ISSN: 2408-5464 Vol. 5 (2), pp. 418-424, February, 2017.                                                              


Full Length Research Paper


Protective role of dietary corn silk supplements against A. hydrophila infection



Lim Miguel* and Ramires Donghae



Accepted 09 January, 2017

Corn silks are threads found in the maize plant (Zea mays) and traditionally used to treat urological infections and disorders. Corn silk is also known to possess nutrients and volatile compounds. However, this material is often disregarded and unused. This study therefore investigated the potential use of corn silk in aquaculture through its protective capacity in matured Nile tilapia (Oreochromis niloticus (L.) by measuring some nonspecific immune parameters (phagocytosis, production of reactive oxygen species, and plasma lysozyme level) in experimental Aeromonas hydrophila-challenged fish. The anti-oxidative property of corn silk was also investigated using paracetamol-induced hepatic toxicity in order to measure oxidative stress (malondialdehyde or MDA). Based on the results, phagocytosis was significantly higher in A. hydrophila infected fish fed with corn silk-coated feeds than in fish from the negative (PBS-injected) and positive control (Aeromonas hydrophila infected) treatments. Lysozyme level was also higher in corn silk-fed fish, but it was not significantly different from the positive control fish (A. hydrophila infected fish).
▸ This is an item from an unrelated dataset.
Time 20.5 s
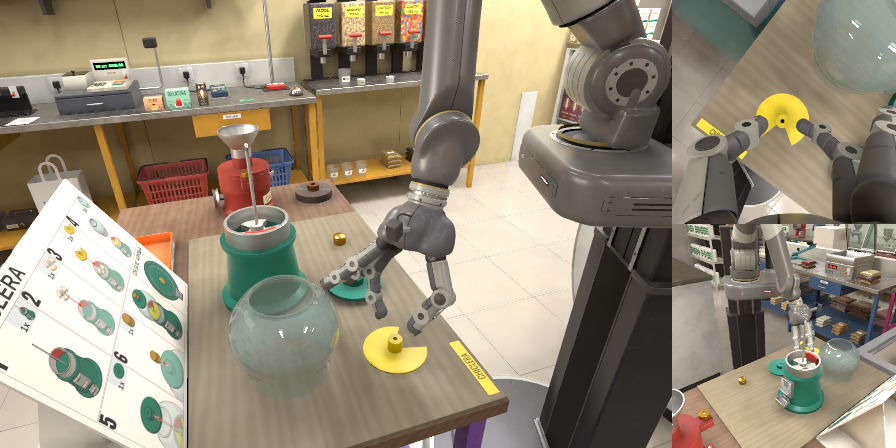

Reactive oxygen species (ROS) was higher in corn silk-fed fish than the positive control fish but it was not statistically significant. MDA levels were significantly higher in paracetamol-treated fish than paracetamol-corn silk treated group. The results showed the potential immunostimulatory and antioxidant role of corn silk in Nile tilapia, but further studies are required to fully understand its mechanism of action and its full use in aquaculture.

Key words: Corn silk, lipid peroxidation, Aeromonas hydrophila, Oreochromis niloticus, immunostimulation.